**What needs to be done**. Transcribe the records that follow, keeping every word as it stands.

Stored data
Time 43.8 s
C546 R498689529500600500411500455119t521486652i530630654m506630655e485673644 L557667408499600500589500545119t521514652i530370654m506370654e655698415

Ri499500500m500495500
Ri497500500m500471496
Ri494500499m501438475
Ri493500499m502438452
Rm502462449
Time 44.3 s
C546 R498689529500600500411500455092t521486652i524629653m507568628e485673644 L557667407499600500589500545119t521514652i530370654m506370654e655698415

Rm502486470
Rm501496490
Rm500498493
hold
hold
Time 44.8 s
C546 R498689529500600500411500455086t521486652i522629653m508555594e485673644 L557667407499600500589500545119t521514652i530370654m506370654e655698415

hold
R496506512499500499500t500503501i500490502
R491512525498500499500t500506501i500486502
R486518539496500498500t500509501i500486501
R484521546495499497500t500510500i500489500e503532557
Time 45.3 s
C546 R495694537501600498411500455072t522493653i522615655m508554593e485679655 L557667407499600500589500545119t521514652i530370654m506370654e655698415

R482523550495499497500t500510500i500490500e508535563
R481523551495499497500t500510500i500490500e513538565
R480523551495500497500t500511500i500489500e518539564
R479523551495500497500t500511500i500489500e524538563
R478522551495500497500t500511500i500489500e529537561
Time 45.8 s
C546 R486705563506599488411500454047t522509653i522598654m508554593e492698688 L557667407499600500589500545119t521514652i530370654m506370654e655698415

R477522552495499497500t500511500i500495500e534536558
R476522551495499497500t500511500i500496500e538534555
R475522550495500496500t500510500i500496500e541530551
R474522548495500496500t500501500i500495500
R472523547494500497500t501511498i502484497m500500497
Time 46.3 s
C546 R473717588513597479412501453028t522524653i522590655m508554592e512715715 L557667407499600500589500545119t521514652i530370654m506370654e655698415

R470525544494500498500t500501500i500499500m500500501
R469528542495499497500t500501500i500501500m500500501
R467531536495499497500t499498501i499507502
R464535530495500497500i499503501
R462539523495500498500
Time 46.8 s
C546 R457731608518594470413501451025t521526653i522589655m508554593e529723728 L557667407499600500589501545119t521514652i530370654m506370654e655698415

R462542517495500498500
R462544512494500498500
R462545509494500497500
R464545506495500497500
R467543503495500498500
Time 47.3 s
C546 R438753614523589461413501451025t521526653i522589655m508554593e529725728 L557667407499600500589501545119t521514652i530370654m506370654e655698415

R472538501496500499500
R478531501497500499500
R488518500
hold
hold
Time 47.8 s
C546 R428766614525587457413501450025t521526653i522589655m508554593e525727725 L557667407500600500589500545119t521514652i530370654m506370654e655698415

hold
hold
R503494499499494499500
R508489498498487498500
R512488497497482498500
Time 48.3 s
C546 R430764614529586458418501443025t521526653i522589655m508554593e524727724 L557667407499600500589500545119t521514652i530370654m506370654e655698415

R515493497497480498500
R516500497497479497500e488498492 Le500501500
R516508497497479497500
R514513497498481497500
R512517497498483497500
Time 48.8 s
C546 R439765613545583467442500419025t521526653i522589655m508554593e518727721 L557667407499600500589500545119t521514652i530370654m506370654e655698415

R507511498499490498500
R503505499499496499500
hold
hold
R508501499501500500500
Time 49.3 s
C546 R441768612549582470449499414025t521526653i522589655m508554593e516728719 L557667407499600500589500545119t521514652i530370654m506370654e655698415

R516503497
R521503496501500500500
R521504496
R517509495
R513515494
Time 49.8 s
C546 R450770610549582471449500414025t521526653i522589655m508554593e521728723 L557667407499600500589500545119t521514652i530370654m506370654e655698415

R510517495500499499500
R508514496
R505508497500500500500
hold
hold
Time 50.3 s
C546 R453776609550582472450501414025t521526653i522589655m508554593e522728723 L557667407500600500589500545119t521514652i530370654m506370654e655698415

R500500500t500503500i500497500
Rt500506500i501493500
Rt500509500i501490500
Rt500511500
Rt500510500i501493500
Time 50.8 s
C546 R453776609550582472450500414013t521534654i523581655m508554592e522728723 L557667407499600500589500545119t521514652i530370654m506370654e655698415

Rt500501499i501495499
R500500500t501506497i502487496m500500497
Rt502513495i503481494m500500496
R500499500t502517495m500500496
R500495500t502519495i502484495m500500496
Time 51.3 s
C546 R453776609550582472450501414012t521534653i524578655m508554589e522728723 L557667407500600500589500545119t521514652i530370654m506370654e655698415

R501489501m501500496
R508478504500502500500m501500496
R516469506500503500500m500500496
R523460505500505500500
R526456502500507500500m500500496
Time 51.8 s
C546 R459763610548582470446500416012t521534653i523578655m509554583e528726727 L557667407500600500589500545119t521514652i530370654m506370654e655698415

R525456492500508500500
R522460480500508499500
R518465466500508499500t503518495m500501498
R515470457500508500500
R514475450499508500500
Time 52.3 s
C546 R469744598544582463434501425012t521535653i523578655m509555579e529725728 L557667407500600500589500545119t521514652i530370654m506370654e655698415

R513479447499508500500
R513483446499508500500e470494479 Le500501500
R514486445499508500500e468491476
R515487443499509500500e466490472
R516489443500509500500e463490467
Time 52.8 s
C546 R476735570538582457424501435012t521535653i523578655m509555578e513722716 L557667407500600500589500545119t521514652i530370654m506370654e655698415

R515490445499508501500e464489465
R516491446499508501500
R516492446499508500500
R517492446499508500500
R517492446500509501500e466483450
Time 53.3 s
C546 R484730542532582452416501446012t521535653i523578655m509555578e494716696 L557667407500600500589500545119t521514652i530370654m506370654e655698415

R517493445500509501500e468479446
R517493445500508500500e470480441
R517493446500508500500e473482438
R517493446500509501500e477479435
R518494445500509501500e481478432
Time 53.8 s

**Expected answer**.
Time 43.8 s
C546 R498689529500600500411500455119t521486652i530630654m506630655e485673644 L557667408499600500589500545119t521514652i530370654m506370654e655698415

Ri499500500m500495500
Ri497500500m500471496
Ri494500499m501438475
Ri493500499m502438452
Rm502462449
Time 44.3 s
C546 R498689529500600500411500455092t521486652i524629653m507568628e485673644 L557667407499600500589500545119t521514652i530370654m506370654e655698415

Rm502486470
Rm501496490
Rm500498493
hold
hold
Time 44.8 s
C546 R498689529500600500411500455086t521486652i522629653m508555594e485673644 L557667407499600500589500545119t521514652i530370654m506370654e655698415

hold
R496506512499500499500t500503501i500490502
R491512525498500499500t500506501i500486502
R486518539496500498500t500509501i500486501
R484521546495499497500t500510500i500489500e503532557
Time 45.3 s
C546 R495694537501600498411500455072t522493653i522615655m508554593e485679655 L557667407499600500589500545119t521514652i530370654m506370654e655698415

R482523550495499497500t500510500i500490500e508535563
R481523551495499497500t500510500i500490500e513538565
R480523551495500497500t500511500i500489500e518539564
R479523551495500497500t500511500i500489500e524538563
R478522551495500497500t500511500i500489500e529537561
Time 45.8 s
C546 R486705563506599488411500454047t522509653i522598654m508554593e492698688 L557667407499600500589500545119t521514652i530370654m506370654e655698415

R477522552495499497500t500511500i500495500e534536558
R476522551495499497500t500511500i500496500e538534555
R475522550495500496500t500510500i500496500e541530551
R474522548495500496500t500501500i500495500
R472523547494500497500t501511498i502484497m500500497
Time 46.3 s
C546 R473717588513597479412501453028t522524653i522590655m508554592e512715715 L557667407499600500589500545119t521514652i530370654m506370654e655698415

R470525544494500498500t500501500i500499500m500500501
R469528542495499497500t500501500i500501500m500500501
R467531536495499497500t499498501i499507502
R464535530495500497500i499503501
R462539523495500498500
Time 46.8 s
C546 R457731608518594470413501451025t521526653i522589655m508554593e529723728 L557667407499600500589501545119t521514652i530370654m506370654e655698415

R462542517495500498500
R462544512494500498500
R462545509494500497500
R464545506495500497500
R467543503495500498500
Time 47.3 s
C546 R438753614523589461413501451025t521526653i522589655m508554593e529725728 L557667407499600500589501545119t521514652i530370654m506370654e655698415

R472538501496500499500
R478531501497500499500
R488518500
hold
hold
Time 47.8 s
C546 R428766614525587457413501450025t521526653i522589655m508554593e525727725 L557667407500600500589500545119t521514652i530370654m506370654e655698415

hold
hold
R503494499499494499500
R508489498498487498500
R512488497497482498500
Time 48.3 s
C546 R430764614529586458418501443025t521526653i522589655m508554593e524727724 L557667407499600500589500545119t521514652i530370654m506370654e655698415

R515493497497480498500
R516500497497479497500e488498492 Le500501500
R516508497497479497500
R514513497498481497500
R512517497498483497500
Time 48.8 s
C546 R439765613545583467442500419025t521526653i522589655m508554593e518727721 L557667407499600500589500545119t521514652i530370654m506370654e655698415

R507511498499490498500
R503505499499496499500
hold
hold
R508501499501500500500
Time 49.3 s
C546 R441768612549582470449499414025t521526653i522589655m508554593e516728719 L557667407499600500589500545119t521514652i530370654m506370654e655698415

R516503497
R521503496501500500500
R521504496
R517509495
R513515494
Time 49.8 s
C546 R450770610549582471449500414025t521526653i522589655m508554593e521728723 L557667407499600500589500545119t521514652i530370654m506370654e655698415

R510517495500499499500
R508514496
R505508497500500500500
hold
hold
Time 50.3 s
C546 R453776609550582472450501414025t521526653i522589655m508554593e522728723 L557667407500600500589500545119t521514652i530370654m506370654e655698415

R500500500t500503500i500497500
Rt500506500i501493500
Rt500509500i501490500
Rt500511500
Rt500510500i501493500
Time 50.8 s
C546 R453776609550582472450500414013t521534654i523581655m508554592e522728723 L557667407499600500589500545119t521514652i530370654m506370654e655698415

Rt500501499i501495499
R500500500t501506497i502487496m500500497
Rt502513495i503481494m500500496
R500499500t502517495m500500496
R500495500t502519495i502484495m500500496
Time 51.3 s
C546 R453776609550582472450501414012t521534653i524578655m508554589e522728723 L557667407500600500589500545119t521514652i530370654m506370654e655698415

R501489501m501500496
R508478504500502500500m501500496
R516469506500503500500m500500496
R523460505500505500500
R526456502500507500500m500500496
Time 51.8 s
C546 R459763610548582470446500416012t521534653i523578655m509554583e528726727 L557667407500600500589500545119t521514652i530370654m506370654e655698415

R525456492500508500500
R522460480500508499500
R518465466500508499500t503518495m500501498
R515470457500508500500
R514475450499508500500
Time 52.3 s
C546 R469744598544582463434501425012t521535653i523578655m509555579e529725728 L557667407500600500589500545119t521514652i530370654m506370654e655698415

R513479447499508500500
R513483446499508500500e470494479 Le500501500
R514486445499508500500e468491476
R515487443499509500500e466490472
R516489443500509500500e463490467
Time 52.8 s
C546 R476735570538582457424501435012t521535653i523578655m509555578e513722716 L557667407500600500589500545119t521514652i530370654m506370654e655698415

R515490445499508501500e464489465
R516491446499508501500
R516492446499508500500
R517492446499508500500
R517492446500509501500e466483450
Time 53.3 s
C546 R484730542532582452416501446012t521535653i523578655m509555578e494716696 L557667407500600500589500545119t521514652i530370654m506370654e655698415

R517493445500509501500e468479446
R517493445500508500500e470480441
R517493446500508500500e473482438
R517493446500509501500e477479435
R518494445500509501500e481478432
Time 53.8 s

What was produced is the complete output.